Hi,
First i'd just like to say that English is not my first language so I'm sorry for any grammar-/spelling mistakes.
I am a 23 year old male and just started seeing a therapist.
I need to post this to get some perspective and to clear my head. What I am typing may also be slightly exaggerated because I am feeling very anxious at the moment. If anyone has any thoughs, critique, guidance or advice about what I am going to write, it would help me very much.
Through my life I have nearly generally been an anxious person. I have always felt different from the people around me, not necessarily in a bad way at all times. I have had times in my life when I felt inferior to others, and other times when I was the coolest person alive. This self image has gradually turned to the worse over the years, and now I sit here trapped in my own thoughts destroying my everyday life by being anxious about my past, present and future. It has crossed my mind that I might have some sort of personality disorder, but I think it all comes down to anxiety. I know that I have a great life. I am attractive, have a beautiful girlfriend, have a part time job, studies, you name it. But still, there is something in the back of my mind always creeping around trying to push its way through. My inner fears and thoughts become so out of control, and on a weekly basis they push through causing me to react to the world around me in a very negative way. This is beginning to destroy my life and I am terrified that it will eventually ruin everything I have. This fear of losing what I have fuels the anxiety and it becomes a vicious circle that never ends.
This is a typical example of how my anxiety on a day to day basis starts:
My day can start off fine. I get up, say goodbye to my girlfriend and eat breakfast. I might go to the gym, watch some TV or play video games before I work in the afternoon. Sometimes during this time my mind crosses a thought, and I start obsessing over it. This could be something as simple as my girlfriend not answering her phone for a few hours, or realizing ive lost a pound when im trying to gain weight. So i start thinking, why is she not responding? Am I not fun to talk to? Is she upset with me? These thoughts evolve into something like.. does she not love me? Does she think im needy? Sometimes I act on these thoughts, sometimes I dont. I sit and think about these things for minutes to hours and I might send her a text implying that I demand a response. When I get the response, I often calm down and my anxiety fades. If I am not happy with the response, the anxiety keeps building until it ends in an arguement when she gets home. She has told me that I am emotionally needy because I expect her to react in certain ways to situations in our life, and when she doesn't, I become anxious which I show by getting grumpy, upset or angry.

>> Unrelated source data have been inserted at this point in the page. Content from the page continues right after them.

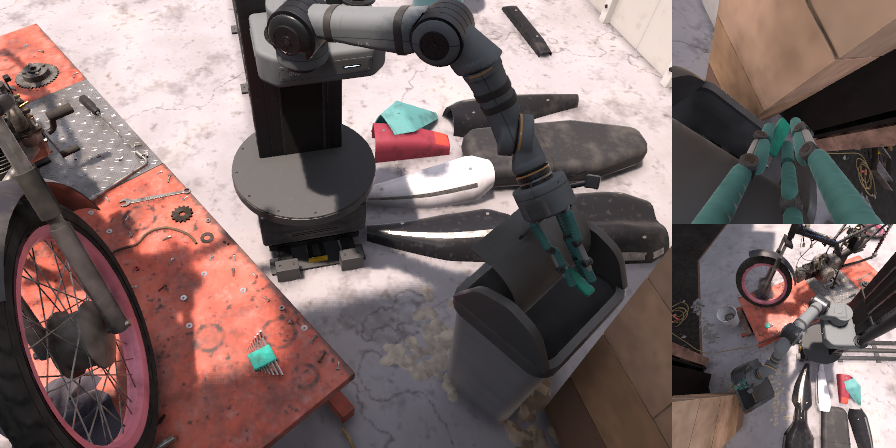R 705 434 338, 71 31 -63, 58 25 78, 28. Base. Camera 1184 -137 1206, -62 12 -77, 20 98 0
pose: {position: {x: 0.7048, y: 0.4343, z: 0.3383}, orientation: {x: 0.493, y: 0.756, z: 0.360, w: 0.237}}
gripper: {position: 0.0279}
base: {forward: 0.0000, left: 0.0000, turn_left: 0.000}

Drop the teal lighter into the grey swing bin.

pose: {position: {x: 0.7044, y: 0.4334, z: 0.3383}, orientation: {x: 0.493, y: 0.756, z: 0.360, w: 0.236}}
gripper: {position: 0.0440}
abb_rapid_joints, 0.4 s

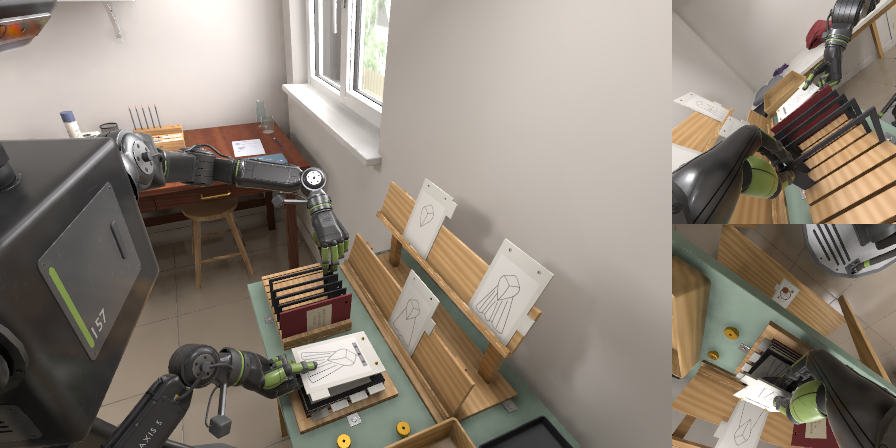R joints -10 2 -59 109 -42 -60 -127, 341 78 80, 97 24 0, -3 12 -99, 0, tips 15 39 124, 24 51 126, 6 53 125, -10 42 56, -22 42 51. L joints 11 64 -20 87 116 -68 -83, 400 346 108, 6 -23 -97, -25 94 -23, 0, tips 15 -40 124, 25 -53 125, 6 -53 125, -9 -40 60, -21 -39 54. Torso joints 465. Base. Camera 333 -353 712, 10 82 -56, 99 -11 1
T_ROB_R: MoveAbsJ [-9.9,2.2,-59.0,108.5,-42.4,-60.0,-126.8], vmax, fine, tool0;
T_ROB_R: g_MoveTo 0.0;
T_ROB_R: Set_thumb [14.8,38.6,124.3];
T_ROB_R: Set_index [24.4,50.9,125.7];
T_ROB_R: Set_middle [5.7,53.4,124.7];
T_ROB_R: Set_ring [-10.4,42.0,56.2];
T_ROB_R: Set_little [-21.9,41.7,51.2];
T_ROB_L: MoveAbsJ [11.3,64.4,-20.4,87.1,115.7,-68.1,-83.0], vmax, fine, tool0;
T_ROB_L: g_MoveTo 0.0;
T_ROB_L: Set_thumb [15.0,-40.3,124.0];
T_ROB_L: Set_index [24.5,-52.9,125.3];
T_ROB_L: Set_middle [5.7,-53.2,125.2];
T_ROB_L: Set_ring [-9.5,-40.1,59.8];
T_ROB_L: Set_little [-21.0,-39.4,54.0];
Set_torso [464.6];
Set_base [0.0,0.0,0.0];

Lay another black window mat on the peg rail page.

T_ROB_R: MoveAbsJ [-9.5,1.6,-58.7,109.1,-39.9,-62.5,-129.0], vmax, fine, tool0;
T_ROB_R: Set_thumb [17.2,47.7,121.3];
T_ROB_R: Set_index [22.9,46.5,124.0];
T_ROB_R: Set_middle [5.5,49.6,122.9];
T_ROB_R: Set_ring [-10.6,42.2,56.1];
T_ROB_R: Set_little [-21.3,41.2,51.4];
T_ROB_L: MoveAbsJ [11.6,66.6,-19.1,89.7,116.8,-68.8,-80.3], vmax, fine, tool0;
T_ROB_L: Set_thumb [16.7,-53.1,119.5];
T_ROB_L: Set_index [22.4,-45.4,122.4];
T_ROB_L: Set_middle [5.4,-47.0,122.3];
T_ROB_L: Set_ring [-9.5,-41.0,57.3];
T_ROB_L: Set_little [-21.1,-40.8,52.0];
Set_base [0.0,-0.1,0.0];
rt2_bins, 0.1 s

She knows I am seeing a therapist and is accepting but confused about what I am going through. We are actually moving in together in 2 weeks, and I know 100% that she loves me and is willing to help me through this. Still, I get these thoughts.
These thought processes can go for anything in my life. Are my studies not right? Is my job not right? Where am I going with my life? Anxiety builds until i cant keep it in. Once I do, I might feel fine for a few days, and the cycle beings again. These cycles started off years ago, but they were rare and on a month to month basis. It is now out of control even though my life never has been better.
I have sort of figured out it all comes down to my self esteem. I am terrified of failing, being alone or losing what I have because I dont think I could get through life on my own. I am scared of losing my girlfriend because my self esteem isnt sufficient enough to build myself up. I end up saying and doing unrational things in desperation thinking it will be a temporary fix to whatever problem I feel is there. But deep inside I know that im tearing down my future possibilites piece by piece if I continue. I am scared it is too late.
There are days like today where I want to give up, not only to shield myself by to shield the people around me.
I am not seeing my therapist until 3 weeks, so I needed to get this out in the open to release some stress. Please share your thoughts.